The King of Hungary tried to convince his cousin to stay and to strengthen their hold on Germany, but the Cardinal-Infante Ferdinand moved his troops almost immediately after the battle to continue to Brussels. At the end of 1634 he entered Brussels with all the glory befitting a Governor-General. Due to the unpopularity of the clergy in Brussels, he downplayed his religious status and instead emphasized his worldly ranks. Ferdinand was a skilled politician and diplomat, and quickly reformed the government and the military. He especially managed to win the support of the Flemings against France. However, his powers were secretly limited, and the leader of his army was instructed to follow Spanish orders instead of Ferdinand's orders if necessary.

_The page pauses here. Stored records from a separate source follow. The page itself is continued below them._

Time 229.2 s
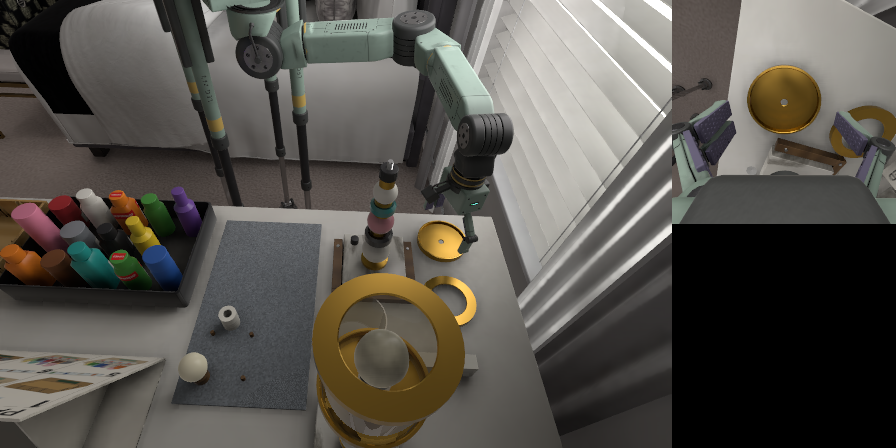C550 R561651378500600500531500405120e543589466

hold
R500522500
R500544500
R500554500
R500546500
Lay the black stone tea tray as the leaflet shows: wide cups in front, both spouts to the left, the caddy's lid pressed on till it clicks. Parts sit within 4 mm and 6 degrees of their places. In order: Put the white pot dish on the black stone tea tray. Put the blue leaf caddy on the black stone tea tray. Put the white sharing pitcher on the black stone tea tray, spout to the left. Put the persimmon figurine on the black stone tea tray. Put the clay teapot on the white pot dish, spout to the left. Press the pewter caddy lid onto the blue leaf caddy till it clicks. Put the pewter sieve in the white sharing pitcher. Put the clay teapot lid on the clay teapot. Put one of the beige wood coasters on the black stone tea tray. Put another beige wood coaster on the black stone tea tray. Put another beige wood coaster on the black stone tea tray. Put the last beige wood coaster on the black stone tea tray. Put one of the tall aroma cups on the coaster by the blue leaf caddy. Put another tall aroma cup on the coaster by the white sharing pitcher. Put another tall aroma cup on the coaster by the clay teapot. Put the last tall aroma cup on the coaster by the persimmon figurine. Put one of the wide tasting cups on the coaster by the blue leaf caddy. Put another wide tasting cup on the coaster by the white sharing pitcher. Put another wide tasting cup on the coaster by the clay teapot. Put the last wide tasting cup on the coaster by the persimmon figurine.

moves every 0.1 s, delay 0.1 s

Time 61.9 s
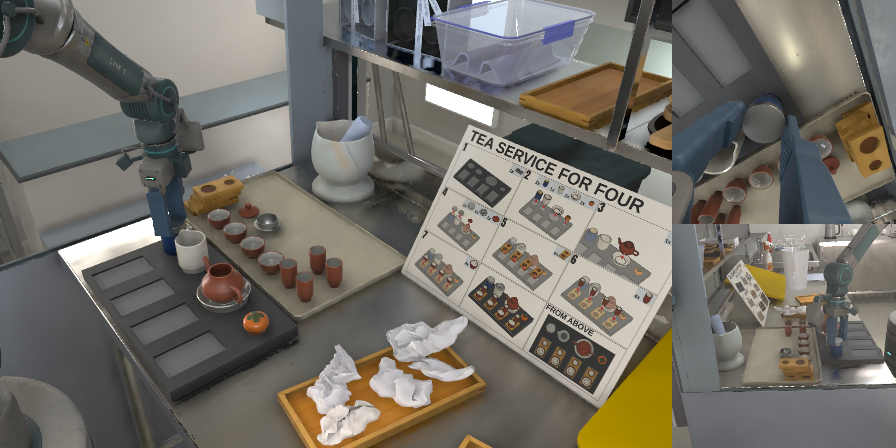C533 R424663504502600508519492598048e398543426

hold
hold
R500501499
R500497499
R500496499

In 1635, the French attacked Namur, planning to merge with the Dutch near Maastricht but were held off by well prepared defenses. At the siege of Leuven, the invading Franco-Dutch forces, suffering badly from supply problems and greatly depleted by disease and desertion, were forced to withdraw when a Spanish relief force arrived. This allowed Spanish forces under Ferdinand to go on the offensive. The Dutch were driven back and the French retreated. Ferdinand subsequently was able to capture Diest, Goch, Gennep, Limbourg, and Schenkenschanz.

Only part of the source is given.